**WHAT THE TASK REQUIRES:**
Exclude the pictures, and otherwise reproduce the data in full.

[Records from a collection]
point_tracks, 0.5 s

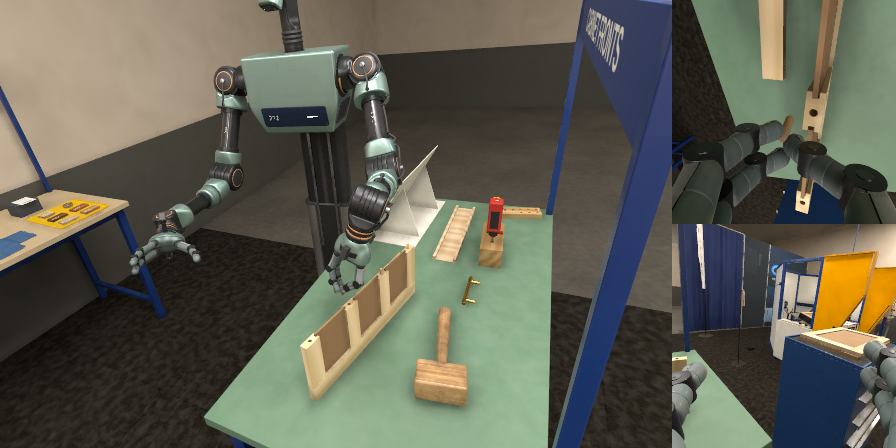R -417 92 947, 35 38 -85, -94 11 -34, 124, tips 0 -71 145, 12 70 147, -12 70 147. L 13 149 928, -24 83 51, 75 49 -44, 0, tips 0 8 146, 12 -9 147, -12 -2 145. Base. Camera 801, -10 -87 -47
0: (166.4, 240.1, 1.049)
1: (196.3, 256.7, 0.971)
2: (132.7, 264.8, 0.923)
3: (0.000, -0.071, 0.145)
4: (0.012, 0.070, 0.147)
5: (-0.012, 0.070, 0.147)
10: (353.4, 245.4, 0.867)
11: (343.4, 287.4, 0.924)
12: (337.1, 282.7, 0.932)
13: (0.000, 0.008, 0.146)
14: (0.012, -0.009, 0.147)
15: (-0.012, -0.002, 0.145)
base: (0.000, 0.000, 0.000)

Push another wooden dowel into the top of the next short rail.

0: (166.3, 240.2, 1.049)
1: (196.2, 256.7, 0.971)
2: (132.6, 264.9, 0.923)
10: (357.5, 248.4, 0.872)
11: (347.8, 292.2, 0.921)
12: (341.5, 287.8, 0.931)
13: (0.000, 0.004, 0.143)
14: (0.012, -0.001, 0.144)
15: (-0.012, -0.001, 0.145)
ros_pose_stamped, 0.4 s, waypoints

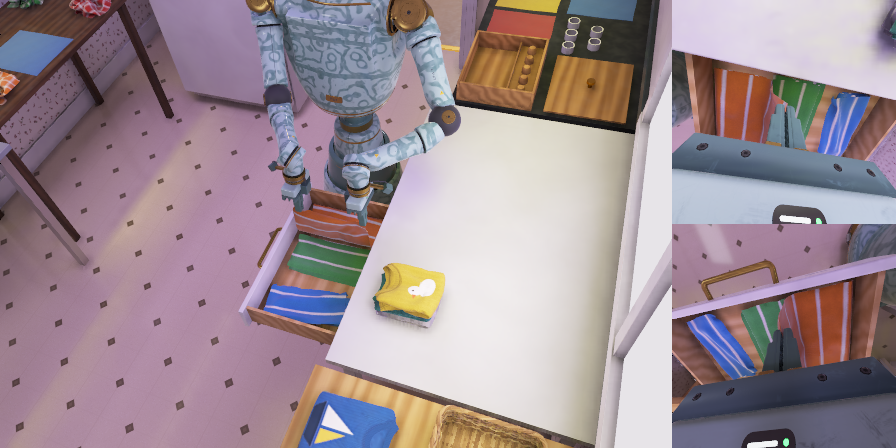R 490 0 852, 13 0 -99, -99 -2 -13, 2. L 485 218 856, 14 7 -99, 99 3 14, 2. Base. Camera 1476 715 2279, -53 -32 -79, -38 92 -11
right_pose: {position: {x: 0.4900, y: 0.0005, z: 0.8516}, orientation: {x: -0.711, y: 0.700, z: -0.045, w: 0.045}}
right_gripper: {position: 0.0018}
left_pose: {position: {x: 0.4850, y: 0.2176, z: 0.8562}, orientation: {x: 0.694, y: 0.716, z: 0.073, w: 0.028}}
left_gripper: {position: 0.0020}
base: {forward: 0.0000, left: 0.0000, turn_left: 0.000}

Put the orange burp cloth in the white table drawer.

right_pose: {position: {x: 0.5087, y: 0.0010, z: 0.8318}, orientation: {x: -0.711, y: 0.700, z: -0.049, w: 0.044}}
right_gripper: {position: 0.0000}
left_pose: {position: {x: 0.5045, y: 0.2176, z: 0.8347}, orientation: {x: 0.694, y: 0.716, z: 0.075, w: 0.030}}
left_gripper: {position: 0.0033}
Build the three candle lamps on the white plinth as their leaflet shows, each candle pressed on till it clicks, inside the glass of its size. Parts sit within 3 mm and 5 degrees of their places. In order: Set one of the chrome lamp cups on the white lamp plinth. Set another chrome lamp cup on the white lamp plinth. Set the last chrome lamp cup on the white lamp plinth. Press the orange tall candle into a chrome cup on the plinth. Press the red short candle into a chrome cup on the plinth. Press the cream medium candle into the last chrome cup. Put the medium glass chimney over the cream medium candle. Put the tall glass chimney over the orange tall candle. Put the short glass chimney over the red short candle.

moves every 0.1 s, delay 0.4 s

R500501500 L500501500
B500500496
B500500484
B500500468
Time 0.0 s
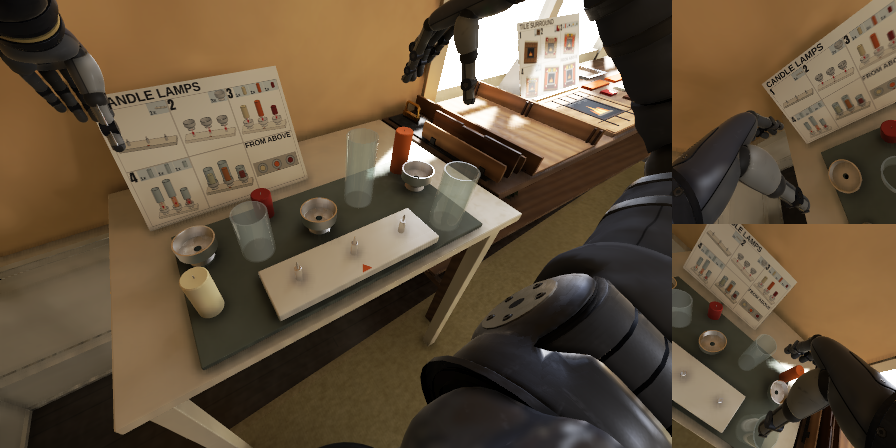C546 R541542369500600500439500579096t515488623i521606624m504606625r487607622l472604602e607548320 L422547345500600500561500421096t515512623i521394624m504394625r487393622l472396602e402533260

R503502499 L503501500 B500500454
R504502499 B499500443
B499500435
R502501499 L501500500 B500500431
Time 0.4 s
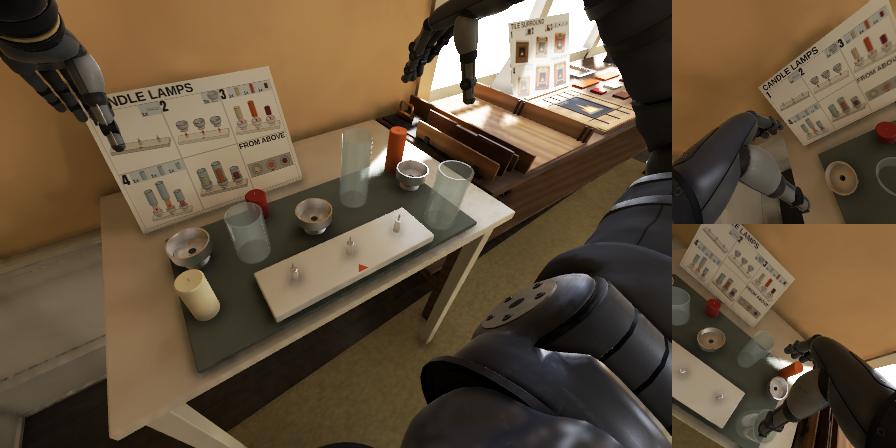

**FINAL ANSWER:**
point_tracks, 0.5 s

R -417 92 947, 35 38 -85, -94 11 -34, 124, tips 0 -71 145, 12 70 147, -12 70 147. L 13 149 928, -24 83 51, 75 49 -44, 0, tips 0 8 146, 12 -9 147, -12 -2 145. Base. Camera 801, -10 -87 -47
0: (166.4, 240.1, 1.049)
1: (196.3, 256.7, 0.971)
2: (132.7, 264.8, 0.923)
3: (0.000, -0.071, 0.145)
4: (0.012, 0.070, 0.147)
5: (-0.012, 0.070, 0.147)
10: (353.4, 245.4, 0.867)
11: (343.4, 287.4, 0.924)
12: (337.1, 282.7, 0.932)
13: (0.000, 0.008, 0.146)
14: (0.012, -0.009, 0.147)
15: (-0.012, -0.002, 0.145)
base: (0.000, 0.000, 0.000)

Push another wooden dowel into the top of the next short rail.

0: (166.3, 240.2, 1.049)
1: (196.2, 256.7, 0.971)
2: (132.6, 264.9, 0.923)
10: (357.5, 248.4, 0.872)
11: (347.8, 292.2, 0.921)
12: (341.5, 287.8, 0.931)
13: (0.000, 0.004, 0.143)
14: (0.012, -0.001, 0.144)
15: (-0.012, -0.001, 0.145)
ros_pose_stamped, 0.4 s, waypoints

R 490 0 852, 13 0 -99, -99 -2 -13, 2. L 485 218 856, 14 7 -99, 99 3 14, 2. Base. Camera 1476 715 2279, -53 -32 -79, -38 92 -11
right_pose: {position: {x: 0.4900, y: 0.0005, z: 0.8516}, orientation: {x: -0.711, y: 0.700, z: -0.045, w: 0.045}}
right_gripper: {position: 0.0018}
left_pose: {position: {x: 0.4850, y: 0.2176, z: 0.8562}, orientation: {x: 0.694, y: 0.716, z: 0.073, w: 0.028}}
left_gripper: {position: 0.0020}
base: {forward: 0.0000, left: 0.0000, turn_left: 0.000}

Put the orange burp cloth in the white table drawer.

right_pose: {position: {x: 0.5087, y: 0.0010, z: 0.8318}, orientation: {x: -0.711, y: 0.700, z: -0.049, w: 0.044}}
right_gripper: {position: 0.0000}
left_pose: {position: {x: 0.5045, y: 0.2176, z: 0.8347}, orientation: {x: 0.694, y: 0.716, z: 0.075, w: 0.030}}
left_gripper: {position: 0.0033}
Build the three candle lamps on the white plinth as their leaflet shows, each candle pressed on till it clicks, inside the glass of its size. Parts sit within 3 mm and 5 degrees of their places. In order: Set one of the chrome lamp cups on the white lamp plinth. Set another chrome lamp cup on the white lamp plinth. Set the last chrome lamp cup on the white lamp plinth. Press the orange tall candle into a chrome cup on the plinth. Press the red short candle into a chrome cup on the plinth. Press the cream medium candle into the last chrome cup. Put the medium glass chimney over the cream medium candle. Put the tall glass chimney over the orange tall candle. Put the short glass chimney over the red short candle.

moves every 0.1 s, delay 0.4 s

R500501500 L500501500
B500500496
B500500484
B500500468
Time 0.0 s
C546 R541542369500600500439500579096t515488623i521606624m504606625r487607622l472604602e607548320 L422547345500600500561500421096t515512623i521394624m504394625r487393622l472396602e402533260

R503502499 L503501500 B500500454
R504502499 B499500443
B499500435
R502501499 L501500500 B500500431
Time 0.4 s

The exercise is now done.